Diffie-Hellman -- Primitive root mod n -- cryptography question.
- by somewhat confused
In the below snippet, please explain starting with the first "for" loop what is happening and why. Why is 0 added, why is 1 added in the second loop. What is going on in the "if" statement under bigi. Finally explain the modPow method.
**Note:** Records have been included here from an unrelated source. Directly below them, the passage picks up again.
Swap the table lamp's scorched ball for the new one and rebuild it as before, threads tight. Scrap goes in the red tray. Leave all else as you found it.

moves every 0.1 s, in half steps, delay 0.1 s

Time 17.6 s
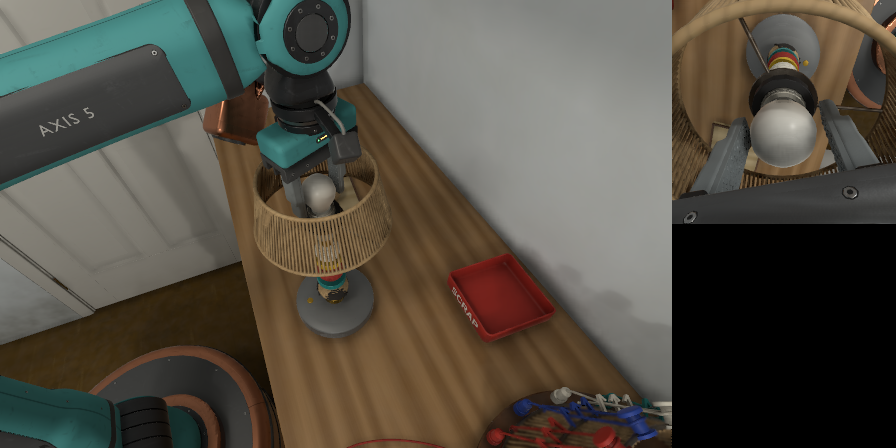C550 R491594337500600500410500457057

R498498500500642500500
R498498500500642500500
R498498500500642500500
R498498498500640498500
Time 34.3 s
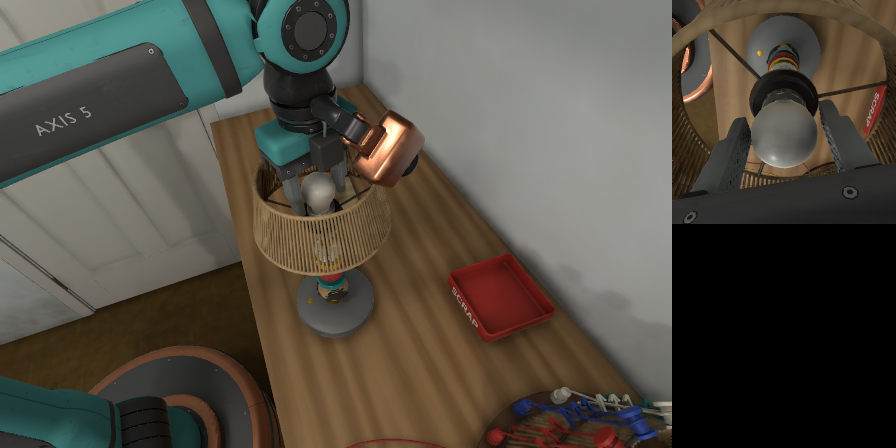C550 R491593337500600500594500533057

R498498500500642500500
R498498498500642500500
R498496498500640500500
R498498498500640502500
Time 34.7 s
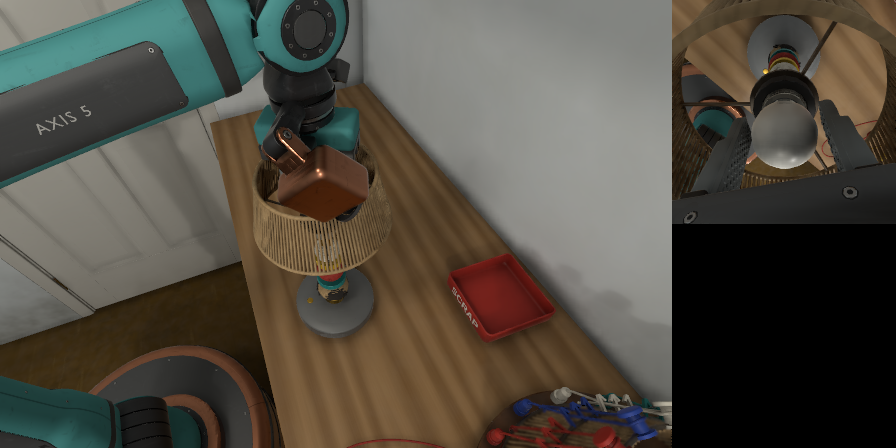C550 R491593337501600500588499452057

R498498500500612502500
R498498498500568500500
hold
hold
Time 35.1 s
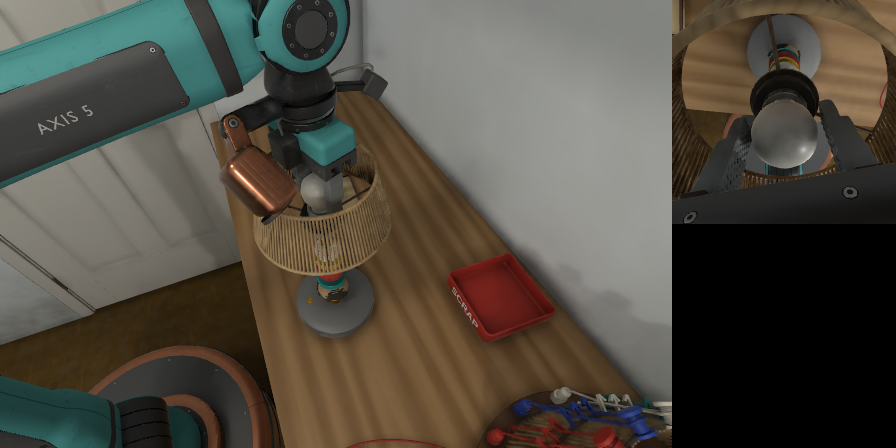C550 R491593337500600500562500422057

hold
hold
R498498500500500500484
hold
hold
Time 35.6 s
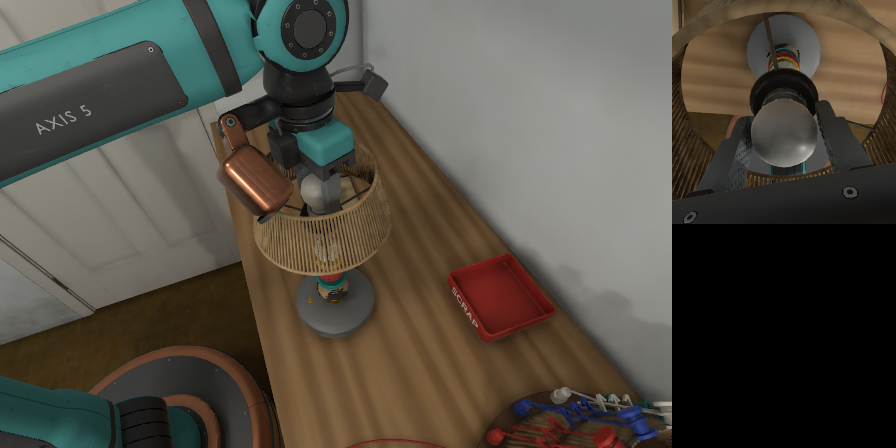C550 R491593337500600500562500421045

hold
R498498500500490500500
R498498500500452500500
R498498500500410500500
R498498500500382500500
Thank you in advance for meaningful replies.
public static boolean isPrimitive(BigInteger m, BigInteger n) {
BigInteger bigi, vectorint;
Vector<BigInteger> v = new Vector<BigInteger>(m.intValue());
int i;
for (i=0;i<m.intValue();i++)
v.add(new BigInteger("0"));
for (i=1;i<m.intValue();i++)
{
bigi = new BigInteger("" + i);
if (m.gcd(bigi).intValue() == 1)
v.setElementAt(new BigInteger("1"), n.modPow(bigi,m).intValue());
}
for (i=0;i<m.intValue();i++)
{
bigi = new BigInteger("" + i);
if (m.gcd(bigi).intValue() == 1)
{
vectorint = v.elementAt(bigi.intValue());
if ( vectorint.intValue() == 0)
i = m.intValue() + 1;
}
}
if (i == m.intValue() + 2)
return false;
else
return true;
}